By 2023, Brin was back to work in a big way, visiting the company’s office three to four times a week, the Wall Street Journalreported, working with researchers and holding weekly discussions with Google employees about new AI research. He also reportedly had a hand in some personnel decisions, like hiring. 

Skip forward to 2025 and Brin’s plans for a peaceful retirement of quiet study are out the window. In February, he made waves for an internal memo in which, despite Google’s three-day in-office policy, he recommended Google employees go into the company’s Mountain View, Calif. offices at least every weekday, and that 60 hours a week was the “sweet spot” of productivity.

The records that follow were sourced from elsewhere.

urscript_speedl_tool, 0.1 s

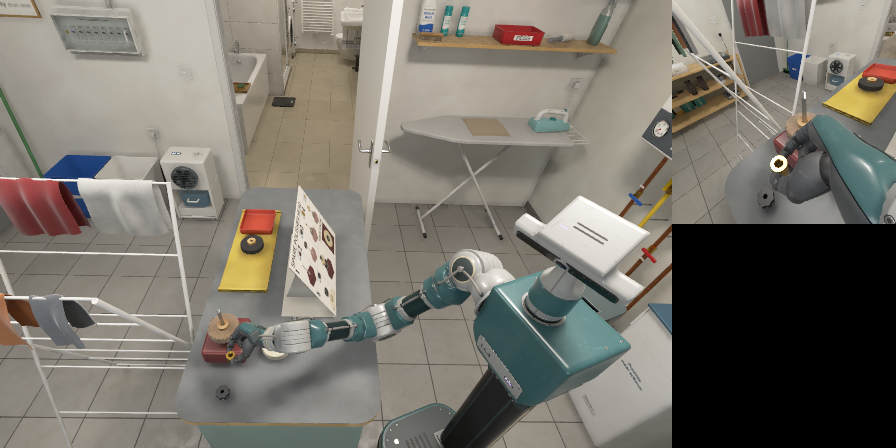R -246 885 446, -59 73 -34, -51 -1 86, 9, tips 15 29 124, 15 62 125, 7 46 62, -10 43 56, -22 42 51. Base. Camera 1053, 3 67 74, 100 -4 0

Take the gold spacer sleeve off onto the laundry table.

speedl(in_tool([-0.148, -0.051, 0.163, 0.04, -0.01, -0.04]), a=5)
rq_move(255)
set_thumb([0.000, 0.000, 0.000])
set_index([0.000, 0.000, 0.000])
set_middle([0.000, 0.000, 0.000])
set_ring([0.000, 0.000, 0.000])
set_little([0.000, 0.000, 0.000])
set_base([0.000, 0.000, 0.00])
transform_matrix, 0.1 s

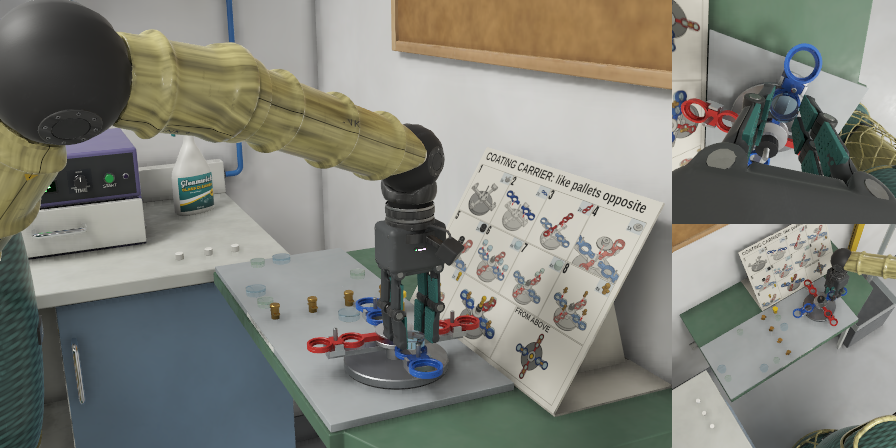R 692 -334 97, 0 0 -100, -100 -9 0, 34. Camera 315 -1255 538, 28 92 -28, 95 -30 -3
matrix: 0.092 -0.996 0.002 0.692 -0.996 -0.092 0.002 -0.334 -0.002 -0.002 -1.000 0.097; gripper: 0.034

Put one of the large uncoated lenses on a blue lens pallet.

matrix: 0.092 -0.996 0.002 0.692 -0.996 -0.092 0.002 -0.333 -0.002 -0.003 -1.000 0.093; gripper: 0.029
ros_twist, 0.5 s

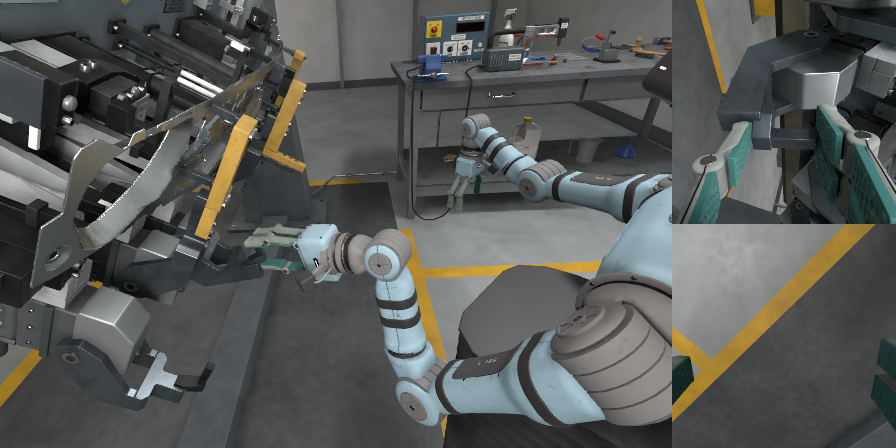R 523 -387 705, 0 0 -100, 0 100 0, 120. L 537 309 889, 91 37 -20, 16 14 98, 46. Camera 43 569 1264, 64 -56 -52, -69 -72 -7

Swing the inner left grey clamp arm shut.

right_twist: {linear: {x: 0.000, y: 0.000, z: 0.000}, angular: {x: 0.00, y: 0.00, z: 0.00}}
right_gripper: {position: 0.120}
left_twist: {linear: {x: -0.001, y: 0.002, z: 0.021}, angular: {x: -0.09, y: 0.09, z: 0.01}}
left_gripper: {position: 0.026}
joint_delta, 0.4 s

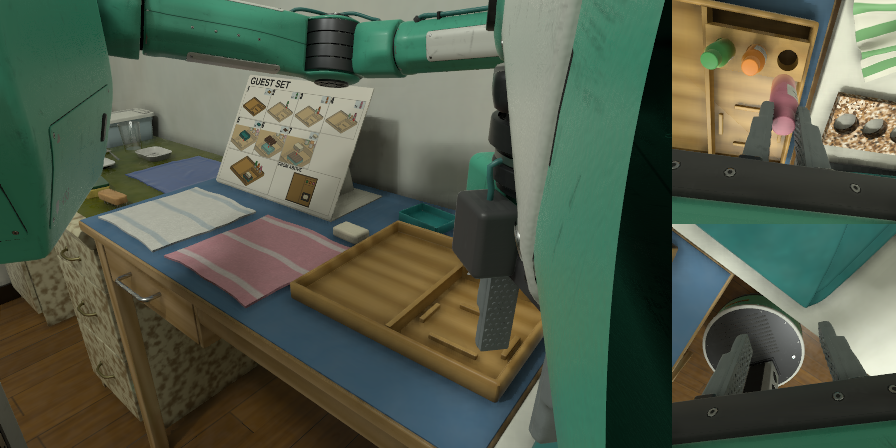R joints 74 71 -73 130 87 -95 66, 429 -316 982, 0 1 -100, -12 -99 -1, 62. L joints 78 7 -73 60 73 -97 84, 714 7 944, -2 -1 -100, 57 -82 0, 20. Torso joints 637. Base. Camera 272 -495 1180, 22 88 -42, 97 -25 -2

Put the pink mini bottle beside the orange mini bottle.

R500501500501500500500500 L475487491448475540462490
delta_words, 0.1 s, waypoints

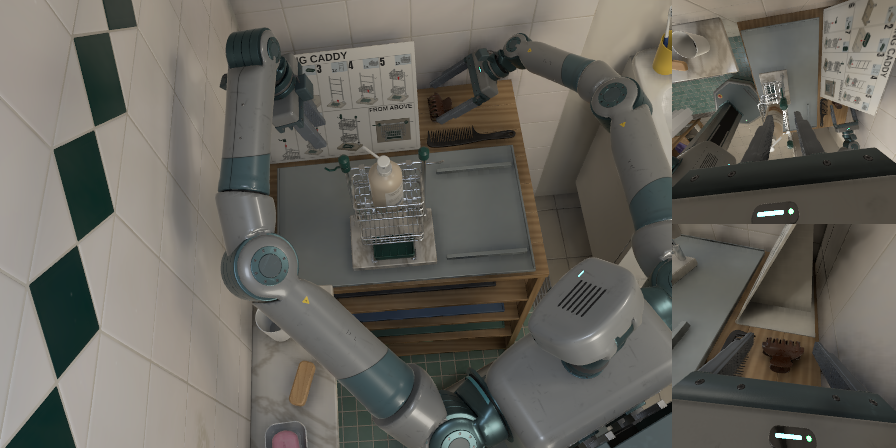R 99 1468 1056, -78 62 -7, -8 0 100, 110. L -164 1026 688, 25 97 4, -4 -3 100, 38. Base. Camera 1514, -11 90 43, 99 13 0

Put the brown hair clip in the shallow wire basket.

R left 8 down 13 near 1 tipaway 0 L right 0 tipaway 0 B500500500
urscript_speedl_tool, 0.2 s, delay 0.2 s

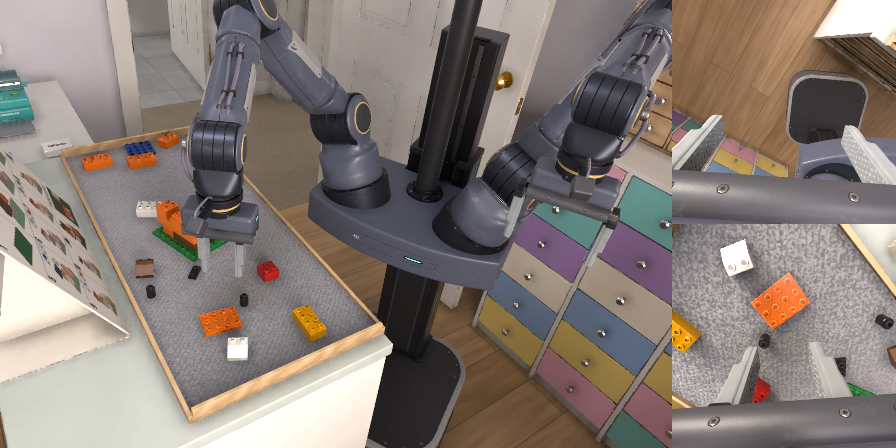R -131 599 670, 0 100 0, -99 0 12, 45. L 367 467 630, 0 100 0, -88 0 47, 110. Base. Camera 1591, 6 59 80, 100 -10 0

Brin’s newfound efforts at work may have been necessary as OpenAI’s release of ChatGPT in 2022 caught the tech giant off guard, after it had led the field of AI research with DeepMind and Google Brain for years.

To be sure, Google for its part has been rising in the AI race. Analysts raved last month about Gemini 3, the company’s latest update to its LLM, and Google’s stock is up about 8% since its release. Meanwhile, OpenAI earlier this month declared a “code red,” its highest alert level, to improve ChatGPT. 

Brin added in the talk at Stanford that Google has an advantage in the AI arms race precisely because of the foundation it laid over years through its neural network research, its custom AI chips, and its data center infrastructure.

“Very few have that scale,” he said.